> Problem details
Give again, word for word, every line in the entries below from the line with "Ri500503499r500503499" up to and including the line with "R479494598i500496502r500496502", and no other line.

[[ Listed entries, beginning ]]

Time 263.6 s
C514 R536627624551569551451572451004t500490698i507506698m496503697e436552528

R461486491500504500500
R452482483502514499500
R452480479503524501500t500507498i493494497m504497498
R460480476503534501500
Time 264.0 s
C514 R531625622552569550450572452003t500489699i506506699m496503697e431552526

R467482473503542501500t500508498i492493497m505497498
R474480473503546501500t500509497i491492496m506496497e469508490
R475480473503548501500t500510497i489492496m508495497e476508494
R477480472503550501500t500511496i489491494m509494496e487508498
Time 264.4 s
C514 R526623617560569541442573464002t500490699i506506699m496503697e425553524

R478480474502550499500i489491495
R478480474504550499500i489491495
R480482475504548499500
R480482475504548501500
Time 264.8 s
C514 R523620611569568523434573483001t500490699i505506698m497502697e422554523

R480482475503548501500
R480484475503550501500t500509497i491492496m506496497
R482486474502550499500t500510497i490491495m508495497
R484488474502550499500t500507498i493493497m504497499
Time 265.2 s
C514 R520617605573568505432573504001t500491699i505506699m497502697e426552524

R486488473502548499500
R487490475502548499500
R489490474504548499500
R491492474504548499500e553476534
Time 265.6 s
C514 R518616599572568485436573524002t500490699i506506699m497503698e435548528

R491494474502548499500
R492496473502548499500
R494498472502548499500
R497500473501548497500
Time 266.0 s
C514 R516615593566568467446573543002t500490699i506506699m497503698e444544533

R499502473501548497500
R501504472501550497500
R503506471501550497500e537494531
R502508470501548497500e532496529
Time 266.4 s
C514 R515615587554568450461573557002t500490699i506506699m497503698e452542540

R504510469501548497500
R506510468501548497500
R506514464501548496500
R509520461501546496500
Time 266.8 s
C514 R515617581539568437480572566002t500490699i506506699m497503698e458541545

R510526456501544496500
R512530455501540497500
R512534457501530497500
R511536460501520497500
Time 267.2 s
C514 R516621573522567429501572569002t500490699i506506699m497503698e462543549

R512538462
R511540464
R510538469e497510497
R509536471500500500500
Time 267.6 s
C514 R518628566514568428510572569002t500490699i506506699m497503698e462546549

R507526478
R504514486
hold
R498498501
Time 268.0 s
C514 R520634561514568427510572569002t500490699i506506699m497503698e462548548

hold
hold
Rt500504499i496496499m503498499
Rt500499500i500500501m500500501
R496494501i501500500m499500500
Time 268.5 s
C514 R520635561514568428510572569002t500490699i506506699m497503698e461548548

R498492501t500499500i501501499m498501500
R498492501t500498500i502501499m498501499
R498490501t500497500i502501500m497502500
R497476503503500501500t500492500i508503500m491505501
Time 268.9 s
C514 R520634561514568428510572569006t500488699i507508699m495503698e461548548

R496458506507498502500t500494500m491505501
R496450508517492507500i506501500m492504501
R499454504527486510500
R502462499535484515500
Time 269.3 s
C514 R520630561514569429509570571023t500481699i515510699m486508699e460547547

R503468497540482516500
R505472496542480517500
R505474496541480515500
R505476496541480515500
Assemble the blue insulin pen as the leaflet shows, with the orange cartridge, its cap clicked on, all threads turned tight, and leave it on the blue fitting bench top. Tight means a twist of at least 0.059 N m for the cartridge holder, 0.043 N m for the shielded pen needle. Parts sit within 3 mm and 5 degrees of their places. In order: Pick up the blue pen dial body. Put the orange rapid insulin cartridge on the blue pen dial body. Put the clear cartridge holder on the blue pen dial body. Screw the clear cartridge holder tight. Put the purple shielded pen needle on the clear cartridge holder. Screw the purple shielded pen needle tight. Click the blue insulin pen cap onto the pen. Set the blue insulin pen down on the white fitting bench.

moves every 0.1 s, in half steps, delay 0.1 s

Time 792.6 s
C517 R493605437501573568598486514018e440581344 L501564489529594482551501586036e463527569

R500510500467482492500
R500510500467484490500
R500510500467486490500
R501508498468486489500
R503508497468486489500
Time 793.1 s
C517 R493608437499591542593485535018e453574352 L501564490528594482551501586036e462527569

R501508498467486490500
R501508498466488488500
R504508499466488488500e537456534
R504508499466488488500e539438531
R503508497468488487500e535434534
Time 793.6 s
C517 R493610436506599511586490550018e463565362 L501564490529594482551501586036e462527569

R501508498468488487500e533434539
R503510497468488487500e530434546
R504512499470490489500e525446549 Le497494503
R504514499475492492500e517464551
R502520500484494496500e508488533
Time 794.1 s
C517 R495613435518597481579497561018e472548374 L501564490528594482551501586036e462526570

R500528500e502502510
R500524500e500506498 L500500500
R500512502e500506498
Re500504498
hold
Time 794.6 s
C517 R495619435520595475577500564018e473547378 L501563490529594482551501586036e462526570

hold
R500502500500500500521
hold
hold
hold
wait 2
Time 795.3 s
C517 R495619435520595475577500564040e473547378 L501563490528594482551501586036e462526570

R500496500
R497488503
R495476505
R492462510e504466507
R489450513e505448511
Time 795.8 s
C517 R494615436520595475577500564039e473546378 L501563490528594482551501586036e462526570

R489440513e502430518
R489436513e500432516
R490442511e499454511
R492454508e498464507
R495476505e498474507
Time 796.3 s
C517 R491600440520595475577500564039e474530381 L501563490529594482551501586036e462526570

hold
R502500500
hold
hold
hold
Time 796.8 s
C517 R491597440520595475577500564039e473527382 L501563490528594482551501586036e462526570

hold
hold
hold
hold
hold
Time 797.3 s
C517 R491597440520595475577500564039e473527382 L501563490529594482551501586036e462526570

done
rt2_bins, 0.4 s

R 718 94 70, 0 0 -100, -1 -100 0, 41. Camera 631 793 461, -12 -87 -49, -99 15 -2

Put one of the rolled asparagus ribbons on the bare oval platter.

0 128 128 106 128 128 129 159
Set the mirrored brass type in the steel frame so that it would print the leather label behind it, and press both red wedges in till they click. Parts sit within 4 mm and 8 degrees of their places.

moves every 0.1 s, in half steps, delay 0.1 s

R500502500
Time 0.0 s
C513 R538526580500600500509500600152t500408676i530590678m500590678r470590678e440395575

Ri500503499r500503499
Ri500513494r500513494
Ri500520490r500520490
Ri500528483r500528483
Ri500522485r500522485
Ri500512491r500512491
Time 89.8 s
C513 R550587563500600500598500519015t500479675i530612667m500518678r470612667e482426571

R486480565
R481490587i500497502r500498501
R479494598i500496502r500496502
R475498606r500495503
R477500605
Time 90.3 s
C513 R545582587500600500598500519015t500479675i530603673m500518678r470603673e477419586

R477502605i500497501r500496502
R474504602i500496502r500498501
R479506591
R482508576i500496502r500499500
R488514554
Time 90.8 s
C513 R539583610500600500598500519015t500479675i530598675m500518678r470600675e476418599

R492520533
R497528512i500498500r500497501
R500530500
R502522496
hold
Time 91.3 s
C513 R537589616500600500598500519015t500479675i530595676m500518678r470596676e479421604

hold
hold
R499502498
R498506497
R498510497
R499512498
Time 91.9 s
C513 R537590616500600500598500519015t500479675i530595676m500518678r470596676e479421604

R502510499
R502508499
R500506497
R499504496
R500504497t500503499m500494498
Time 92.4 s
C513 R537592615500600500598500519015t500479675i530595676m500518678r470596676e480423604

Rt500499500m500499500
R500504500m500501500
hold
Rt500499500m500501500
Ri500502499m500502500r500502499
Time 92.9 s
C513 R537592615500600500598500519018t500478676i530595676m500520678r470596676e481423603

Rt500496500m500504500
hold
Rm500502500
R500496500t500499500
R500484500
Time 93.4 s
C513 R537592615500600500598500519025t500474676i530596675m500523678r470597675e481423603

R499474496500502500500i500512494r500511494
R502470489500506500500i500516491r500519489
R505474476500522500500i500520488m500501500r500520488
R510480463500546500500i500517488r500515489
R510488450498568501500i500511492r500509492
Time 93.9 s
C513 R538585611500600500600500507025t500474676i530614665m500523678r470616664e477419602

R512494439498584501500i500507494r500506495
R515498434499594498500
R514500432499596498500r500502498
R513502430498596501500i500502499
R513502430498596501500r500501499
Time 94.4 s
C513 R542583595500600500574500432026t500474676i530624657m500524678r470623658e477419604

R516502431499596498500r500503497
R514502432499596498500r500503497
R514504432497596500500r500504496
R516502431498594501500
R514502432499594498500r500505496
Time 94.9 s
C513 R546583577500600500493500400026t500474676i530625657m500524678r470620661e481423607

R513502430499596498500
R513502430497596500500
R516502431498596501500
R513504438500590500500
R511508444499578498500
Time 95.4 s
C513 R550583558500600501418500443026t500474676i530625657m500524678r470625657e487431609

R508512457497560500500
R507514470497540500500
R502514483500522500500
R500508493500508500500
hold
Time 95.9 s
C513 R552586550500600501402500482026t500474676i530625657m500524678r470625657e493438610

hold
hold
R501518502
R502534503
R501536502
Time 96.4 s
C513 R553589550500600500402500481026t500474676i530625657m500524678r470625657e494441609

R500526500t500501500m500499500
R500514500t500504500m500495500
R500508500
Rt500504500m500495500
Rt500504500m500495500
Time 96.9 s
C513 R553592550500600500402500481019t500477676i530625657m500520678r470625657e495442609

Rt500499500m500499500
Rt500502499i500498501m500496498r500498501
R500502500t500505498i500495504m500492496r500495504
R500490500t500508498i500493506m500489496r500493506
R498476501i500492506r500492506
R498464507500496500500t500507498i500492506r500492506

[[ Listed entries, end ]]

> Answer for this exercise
Ri500503499r500503499
Ri500513494r500513494
Ri500520490r500520490
Ri500528483r500528483
Ri500522485r500522485
Ri500512491r500512491
Time 89.8 s
C513 R550587563500600500598500519015t500479675i530612667m500518678r470612667e482426571

R486480565
R481490587i500497502r500498501
R479494598i500496502r500496502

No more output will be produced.